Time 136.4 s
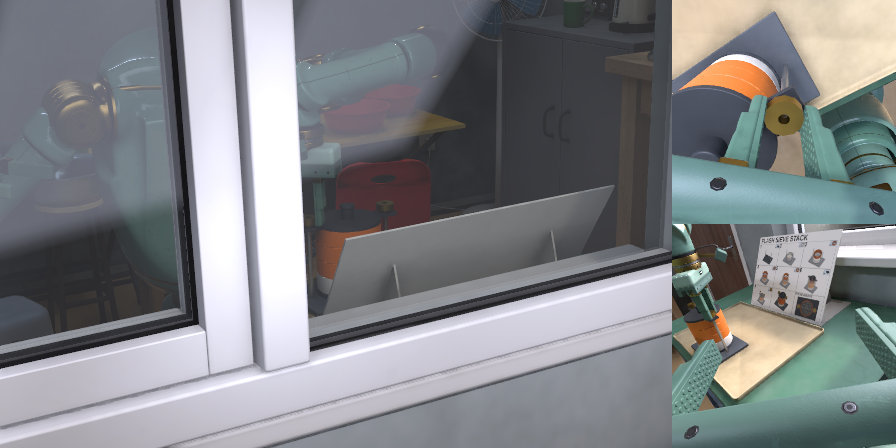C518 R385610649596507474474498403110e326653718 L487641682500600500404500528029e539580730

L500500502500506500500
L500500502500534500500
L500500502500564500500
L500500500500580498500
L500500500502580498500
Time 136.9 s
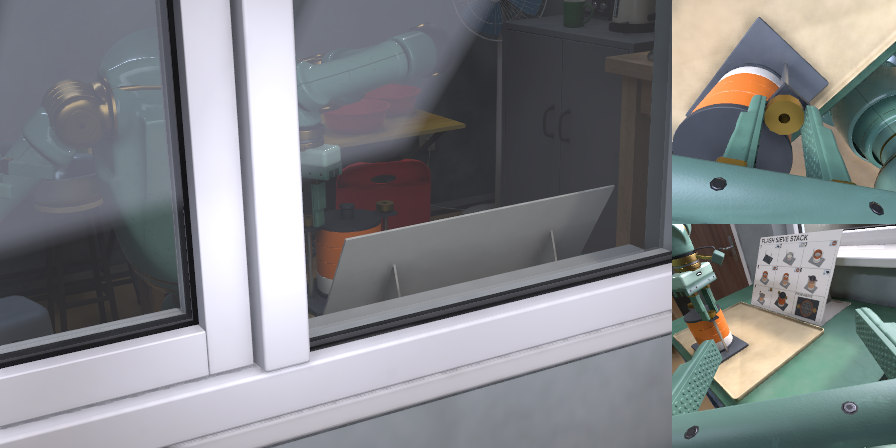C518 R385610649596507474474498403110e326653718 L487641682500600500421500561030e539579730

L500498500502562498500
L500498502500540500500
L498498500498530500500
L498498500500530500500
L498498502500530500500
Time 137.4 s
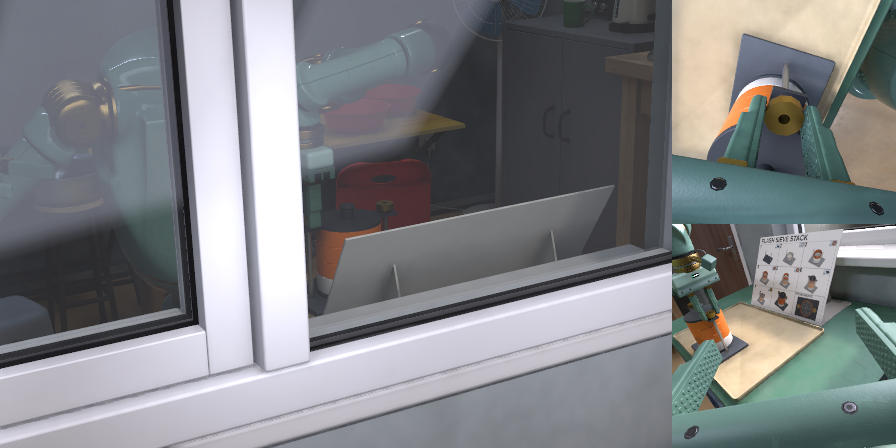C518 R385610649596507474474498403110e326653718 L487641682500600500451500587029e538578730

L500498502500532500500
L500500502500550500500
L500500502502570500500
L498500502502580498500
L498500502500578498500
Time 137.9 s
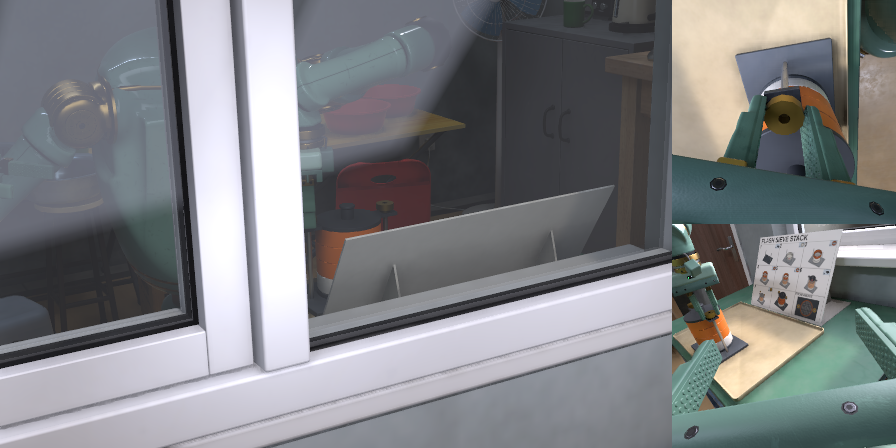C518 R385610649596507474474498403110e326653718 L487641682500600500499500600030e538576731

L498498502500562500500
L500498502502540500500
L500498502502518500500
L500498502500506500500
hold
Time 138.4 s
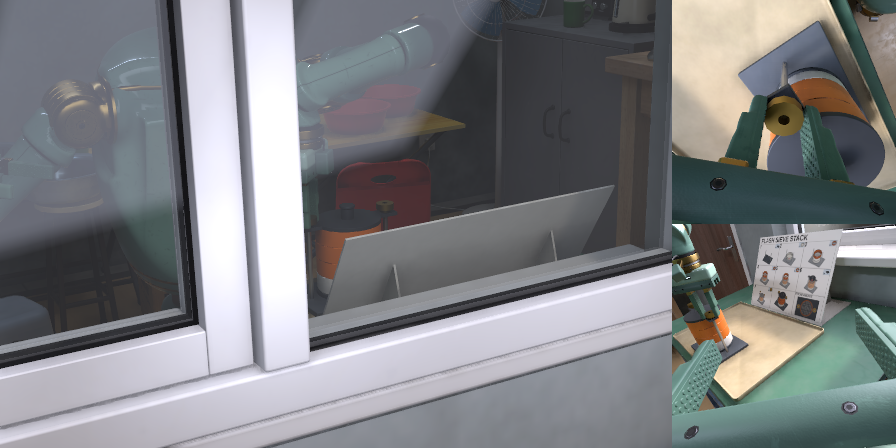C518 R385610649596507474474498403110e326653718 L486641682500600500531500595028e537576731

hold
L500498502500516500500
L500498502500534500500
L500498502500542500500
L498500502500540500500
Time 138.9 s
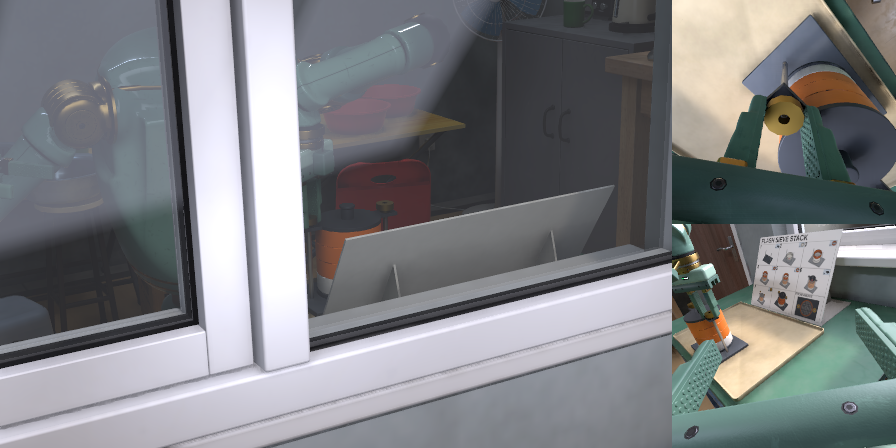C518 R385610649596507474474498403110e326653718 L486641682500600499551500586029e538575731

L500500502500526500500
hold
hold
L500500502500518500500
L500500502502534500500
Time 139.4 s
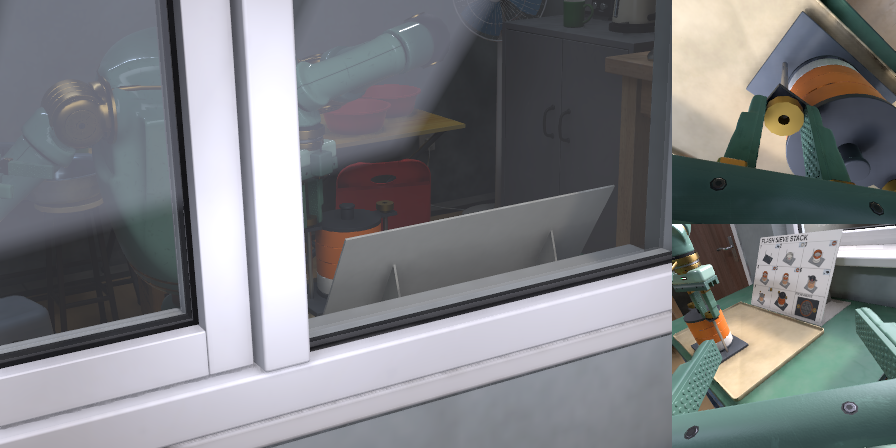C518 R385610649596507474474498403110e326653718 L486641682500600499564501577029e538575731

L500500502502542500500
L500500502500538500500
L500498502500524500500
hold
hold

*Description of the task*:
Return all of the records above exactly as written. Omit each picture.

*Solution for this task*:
Time 136.4 s
C518 R385610649596507474474498403110e326653718 L487641682500600500404500528029e539580730

L500500502500506500500
L500500502500534500500
L500500502500564500500
L500500500500580498500
L500500500502580498500
Time 136.9 s
C518 R385610649596507474474498403110e326653718 L487641682500600500421500561030e539579730

L500498500502562498500
L500498502500540500500
L498498500498530500500
L498498500500530500500
L498498502500530500500
Time 137.4 s
C518 R385610649596507474474498403110e326653718 L487641682500600500451500587029e538578730

L500498502500532500500
L500500502500550500500
L500500502502570500500
L498500502502580498500
L498500502500578498500
Time 137.9 s
C518 R385610649596507474474498403110e326653718 L487641682500600500499500600030e538576731

L498498502500562500500
L500498502502540500500
L500498502502518500500
L500498502500506500500
hold
Time 138.4 s
C518 R385610649596507474474498403110e326653718 L486641682500600500531500595028e537576731

hold
L500498502500516500500
L500498502500534500500
L500498502500542500500
L498500502500540500500
Time 138.9 s
C518 R385610649596507474474498403110e326653718 L486641682500600499551500586029e538575731

L500500502500526500500
hold
hold
L500500502500518500500
L500500502502534500500
Time 139.4 s
C518 R385610649596507474474498403110e326653718 L486641682500600499564501577029e538575731

L500500502502542500500
L500500502500538500500
L500498502500524500500
hold
hold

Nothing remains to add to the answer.